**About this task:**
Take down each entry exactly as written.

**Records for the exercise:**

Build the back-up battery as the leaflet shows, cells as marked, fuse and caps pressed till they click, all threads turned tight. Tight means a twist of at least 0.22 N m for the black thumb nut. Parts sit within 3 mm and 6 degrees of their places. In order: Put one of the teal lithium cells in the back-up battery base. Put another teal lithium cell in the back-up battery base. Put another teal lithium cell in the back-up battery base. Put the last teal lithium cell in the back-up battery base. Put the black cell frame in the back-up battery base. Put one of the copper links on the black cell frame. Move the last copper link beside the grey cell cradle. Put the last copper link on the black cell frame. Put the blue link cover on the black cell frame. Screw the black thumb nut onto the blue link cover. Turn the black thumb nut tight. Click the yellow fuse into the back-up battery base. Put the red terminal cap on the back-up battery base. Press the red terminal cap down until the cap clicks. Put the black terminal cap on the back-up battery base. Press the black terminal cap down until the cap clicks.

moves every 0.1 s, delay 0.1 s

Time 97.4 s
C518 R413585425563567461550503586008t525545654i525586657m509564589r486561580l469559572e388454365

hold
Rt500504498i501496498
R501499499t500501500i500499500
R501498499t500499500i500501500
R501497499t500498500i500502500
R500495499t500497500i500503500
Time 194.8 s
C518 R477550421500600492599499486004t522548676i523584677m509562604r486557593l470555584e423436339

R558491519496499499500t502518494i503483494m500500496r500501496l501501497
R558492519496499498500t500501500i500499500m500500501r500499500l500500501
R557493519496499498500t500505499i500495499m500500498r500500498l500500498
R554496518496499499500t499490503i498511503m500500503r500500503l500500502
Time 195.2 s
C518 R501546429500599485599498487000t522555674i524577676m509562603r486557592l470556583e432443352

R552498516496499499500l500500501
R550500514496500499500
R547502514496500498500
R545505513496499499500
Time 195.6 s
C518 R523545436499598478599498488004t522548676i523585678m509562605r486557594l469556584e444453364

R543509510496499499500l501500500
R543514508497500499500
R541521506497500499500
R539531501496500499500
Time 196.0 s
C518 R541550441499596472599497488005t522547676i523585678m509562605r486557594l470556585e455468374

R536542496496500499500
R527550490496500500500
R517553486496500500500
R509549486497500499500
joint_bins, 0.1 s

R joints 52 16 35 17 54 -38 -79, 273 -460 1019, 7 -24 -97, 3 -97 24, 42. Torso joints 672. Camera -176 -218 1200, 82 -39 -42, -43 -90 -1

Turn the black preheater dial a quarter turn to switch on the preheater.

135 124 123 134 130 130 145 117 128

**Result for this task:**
Build the back-up battery as the leaflet shows, cells as marked, fuse and caps pressed till they click, all threads turned tight. Tight means a twist of at least 0.22 N m for the black thumb nut. Parts sit within 3 mm and 6 degrees of their places. In order: Put one of the teal lithium cells in the back-up battery base. Put another teal lithium cell in the back-up battery base. Put another teal lithium cell in the back-up battery base. Put the last teal lithium cell in the back-up battery base. Put the black cell frame in the back-up battery base. Put one of the copper links on the black cell frame. Move the last copper link beside the grey cell cradle. Put the last copper link on the black cell frame. Put the blue link cover on the black cell frame. Screw the black thumb nut onto the blue link cover. Turn the black thumb nut tight. Click the yellow fuse into the back-up battery base. Put the red terminal cap on the back-up battery base. Press the red terminal cap down until the cap clicks. Put the black terminal cap on the back-up battery base. Press the black terminal cap down until the cap clicks.

moves every 0.1 s, delay 0.1 s

Time 97.4 s
C518 R413585425563567461550503586008t525545654i525586657m509564589r486561580l469559572e388454365

hold
Rt500504498i501496498
R501499499t500501500i500499500
R501498499t500499500i500501500
R501497499t500498500i500502500
R500495499t500497500i500503500
Time 194.8 s
C518 R477550421500600492599499486004t522548676i523584677m509562604r486557593l470555584e423436339

R558491519496499499500t502518494i503483494m500500496r500501496l501501497
R558492519496499498500t500501500i500499500m500500501r500499500l500500501
R557493519496499498500t500505499i500495499m500500498r500500498l500500498
R554496518496499499500t499490503i498511503m500500503r500500503l500500502
Time 195.2 s
C518 R501546429500599485599498487000t522555674i524577676m509562603r486557592l470556583e432443352

R552498516496499499500l500500501
R550500514496500499500
R547502514496500498500
R545505513496499499500
Time 195.6 s
C518 R523545436499598478599498488004t522548676i523585678m509562605r486557594l469556584e444453364

R543509510496499499500l501500500
R543514508497500499500
R541521506497500499500
R539531501496500499500
Time 196.0 s
C518 R541550441499596472599497488005t522547676i523585678m509562605r486557594l470556585e455468374

R536542496496500499500
R527550490496500500500
R517553486496500500500
R509549486497500499500
joint_bins, 0.1 s

R joints 52 16 35 17 54 -38 -79, 273 -460 1019, 7 -24 -97, 3 -97 24, 42. Torso joints 672. Camera -176 -218 1200, 82 -39 -42, -43 -90 -1

Turn the black preheater dial a quarter turn to switch on the preheater.

135 124 123 134 130 130 145 117 128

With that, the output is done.